Hubert Renn prefería el ambiente de la modesta unidad de mando conjunto KGB-Stasi en la Karl Liebknecht Strasse y el dinamismo cotidiano que representaba el trabajo «operacional». Además, había asumido una responsabilidad paternalista para con Fiona Samson, aunque no lo diera a entender en su modo estricto y formalista de llevar los asuntos de la oficina. Por su parte, Fiona Samson tampoco exigía ni parecía esperar de él más que una absoluta dedicación en el trabajo.

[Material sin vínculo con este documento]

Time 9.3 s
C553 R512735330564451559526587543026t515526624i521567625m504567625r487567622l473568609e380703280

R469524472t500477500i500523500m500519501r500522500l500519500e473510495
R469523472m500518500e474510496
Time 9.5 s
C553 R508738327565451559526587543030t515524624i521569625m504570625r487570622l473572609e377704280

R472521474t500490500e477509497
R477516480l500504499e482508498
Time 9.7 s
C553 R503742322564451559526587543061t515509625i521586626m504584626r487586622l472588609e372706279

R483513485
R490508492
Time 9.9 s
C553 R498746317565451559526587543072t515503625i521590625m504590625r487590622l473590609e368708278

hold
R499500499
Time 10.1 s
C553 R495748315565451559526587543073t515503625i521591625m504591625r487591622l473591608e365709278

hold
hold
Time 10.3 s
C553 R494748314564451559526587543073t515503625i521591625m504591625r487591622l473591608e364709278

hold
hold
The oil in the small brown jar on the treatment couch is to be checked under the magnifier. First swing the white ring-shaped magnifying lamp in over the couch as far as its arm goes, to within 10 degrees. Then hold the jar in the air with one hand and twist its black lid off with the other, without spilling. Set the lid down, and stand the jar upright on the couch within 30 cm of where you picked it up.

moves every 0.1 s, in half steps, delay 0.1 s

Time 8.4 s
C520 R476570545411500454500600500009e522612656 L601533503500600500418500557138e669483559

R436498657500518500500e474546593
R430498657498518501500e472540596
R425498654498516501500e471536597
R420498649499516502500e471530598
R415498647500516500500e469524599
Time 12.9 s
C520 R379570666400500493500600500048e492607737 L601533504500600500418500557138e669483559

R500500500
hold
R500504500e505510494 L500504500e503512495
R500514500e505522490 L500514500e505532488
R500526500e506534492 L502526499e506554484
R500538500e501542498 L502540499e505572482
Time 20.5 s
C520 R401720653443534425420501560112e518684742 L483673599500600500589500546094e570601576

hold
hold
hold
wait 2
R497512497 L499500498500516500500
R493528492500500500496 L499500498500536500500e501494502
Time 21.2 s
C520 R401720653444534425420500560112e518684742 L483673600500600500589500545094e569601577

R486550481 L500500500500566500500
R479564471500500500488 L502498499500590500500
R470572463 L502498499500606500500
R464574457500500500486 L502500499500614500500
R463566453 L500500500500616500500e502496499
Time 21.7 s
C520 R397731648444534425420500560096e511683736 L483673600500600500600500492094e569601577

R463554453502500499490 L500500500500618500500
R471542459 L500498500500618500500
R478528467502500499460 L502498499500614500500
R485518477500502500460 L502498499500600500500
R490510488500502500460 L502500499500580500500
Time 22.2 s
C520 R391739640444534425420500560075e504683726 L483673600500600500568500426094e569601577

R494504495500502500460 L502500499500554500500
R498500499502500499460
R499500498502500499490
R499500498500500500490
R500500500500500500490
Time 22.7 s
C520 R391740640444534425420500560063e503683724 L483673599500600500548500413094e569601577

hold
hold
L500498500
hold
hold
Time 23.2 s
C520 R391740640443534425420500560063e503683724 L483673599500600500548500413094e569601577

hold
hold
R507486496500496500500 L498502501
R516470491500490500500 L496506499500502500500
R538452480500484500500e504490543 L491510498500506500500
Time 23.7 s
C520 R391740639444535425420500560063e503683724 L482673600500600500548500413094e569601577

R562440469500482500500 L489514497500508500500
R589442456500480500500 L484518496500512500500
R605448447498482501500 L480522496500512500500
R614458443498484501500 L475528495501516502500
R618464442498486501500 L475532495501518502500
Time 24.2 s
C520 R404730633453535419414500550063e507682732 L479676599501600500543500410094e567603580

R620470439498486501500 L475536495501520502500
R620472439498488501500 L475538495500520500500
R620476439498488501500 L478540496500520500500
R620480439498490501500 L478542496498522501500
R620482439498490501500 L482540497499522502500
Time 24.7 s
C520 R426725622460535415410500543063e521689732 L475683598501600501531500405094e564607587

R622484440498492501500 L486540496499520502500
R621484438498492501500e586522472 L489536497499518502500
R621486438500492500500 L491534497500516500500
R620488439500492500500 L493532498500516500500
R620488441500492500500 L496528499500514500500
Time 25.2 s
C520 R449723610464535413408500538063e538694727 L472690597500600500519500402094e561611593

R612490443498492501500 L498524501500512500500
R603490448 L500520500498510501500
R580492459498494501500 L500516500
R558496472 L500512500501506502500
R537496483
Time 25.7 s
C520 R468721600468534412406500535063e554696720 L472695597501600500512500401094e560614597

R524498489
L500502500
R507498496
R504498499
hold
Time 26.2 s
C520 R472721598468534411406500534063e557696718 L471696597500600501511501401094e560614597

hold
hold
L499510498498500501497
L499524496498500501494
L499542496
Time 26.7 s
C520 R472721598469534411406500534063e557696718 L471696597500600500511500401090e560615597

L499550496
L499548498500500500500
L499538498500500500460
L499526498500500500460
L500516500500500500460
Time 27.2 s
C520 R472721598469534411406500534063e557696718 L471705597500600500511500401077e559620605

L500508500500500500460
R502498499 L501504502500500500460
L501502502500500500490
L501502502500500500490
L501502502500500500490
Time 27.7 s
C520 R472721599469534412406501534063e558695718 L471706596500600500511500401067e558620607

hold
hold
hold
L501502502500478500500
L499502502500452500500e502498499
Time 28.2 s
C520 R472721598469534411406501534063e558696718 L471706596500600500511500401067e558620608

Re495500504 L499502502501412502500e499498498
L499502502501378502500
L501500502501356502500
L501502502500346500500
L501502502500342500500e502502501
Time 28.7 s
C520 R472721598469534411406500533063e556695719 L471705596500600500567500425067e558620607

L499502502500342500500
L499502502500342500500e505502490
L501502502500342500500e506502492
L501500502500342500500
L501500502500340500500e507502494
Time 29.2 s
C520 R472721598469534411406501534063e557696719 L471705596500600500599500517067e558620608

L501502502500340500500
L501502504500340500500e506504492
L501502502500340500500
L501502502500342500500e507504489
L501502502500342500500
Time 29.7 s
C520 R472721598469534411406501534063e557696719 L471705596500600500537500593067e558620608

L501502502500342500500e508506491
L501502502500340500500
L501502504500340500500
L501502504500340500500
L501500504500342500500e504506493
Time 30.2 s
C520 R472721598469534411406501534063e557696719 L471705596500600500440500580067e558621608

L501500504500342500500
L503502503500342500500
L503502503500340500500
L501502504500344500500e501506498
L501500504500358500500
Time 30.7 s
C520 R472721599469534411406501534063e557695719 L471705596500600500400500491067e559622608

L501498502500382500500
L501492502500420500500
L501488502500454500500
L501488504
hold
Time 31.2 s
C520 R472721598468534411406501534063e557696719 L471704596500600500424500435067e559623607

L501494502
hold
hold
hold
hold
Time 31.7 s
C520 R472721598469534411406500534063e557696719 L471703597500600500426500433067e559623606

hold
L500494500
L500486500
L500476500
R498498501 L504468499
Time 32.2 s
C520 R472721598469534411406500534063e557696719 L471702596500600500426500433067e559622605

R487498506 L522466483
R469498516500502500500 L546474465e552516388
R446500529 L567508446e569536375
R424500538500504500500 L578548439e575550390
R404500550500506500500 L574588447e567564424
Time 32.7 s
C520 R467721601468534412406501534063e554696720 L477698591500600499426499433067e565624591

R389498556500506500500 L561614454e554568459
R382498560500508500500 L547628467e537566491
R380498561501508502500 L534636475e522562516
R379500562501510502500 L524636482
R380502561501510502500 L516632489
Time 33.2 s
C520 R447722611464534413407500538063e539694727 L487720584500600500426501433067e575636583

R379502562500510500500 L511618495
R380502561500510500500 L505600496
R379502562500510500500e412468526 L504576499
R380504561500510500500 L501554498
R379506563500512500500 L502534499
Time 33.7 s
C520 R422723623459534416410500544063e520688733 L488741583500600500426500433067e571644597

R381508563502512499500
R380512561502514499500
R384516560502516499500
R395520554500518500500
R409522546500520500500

A Renn no le costaba entender a Fiona Samson, o al menos llevarse bien con ella. Contribuía a su mutua avenencia el modo en que ella había eliminado y transformado su femineidad. La inseguridad y recelos causados por la maternidad no influían ya en sus ideas; no es que se hubiera vuelto masculina —los hombres y su manera de pensar seguían atrayéndola tanto como antes—, pero sí se había vuelto resuelta y simplista igual que los varones. Incluso en su más íntima femineidad jamás había asumido el papel de víctima, tal como ella había visto hacer a su madre, a su hermana y a tantísimas mujeres. Ahora, siempre que surgía algo que no se veía capaz de resolver a su manera, reflexionaba sobre lo que Bernard habría hecho en semejante circunstancia y muchas veces eso la ayudaba a solucionarlo de prisa.
Si se hubiese encontrado psíquicamente bien, habría podido soportarlo todo a la perfección, pero Berlín le podía. Para Bernard, aquella ciudad era una segunda patria y se encontraba a sus anchas, pero para ella era un lugar de pesadilla; había llegado a la conclusión de que sus crisis depresivas y los malos sueños de los que a veces se despertaba sudando y temblorosa, no sólo los motivaban la soledad y el sentimiento de duplicidad por haber abandonado a su marido y a sus hijos: el motivo era Berlín. Berlín estaba socavando de tal modo su espíritu que nunca se recuperaría. Sabía que era una bobada, pero comenzaba a sentirse desequilibrada y era bien consciente de ello.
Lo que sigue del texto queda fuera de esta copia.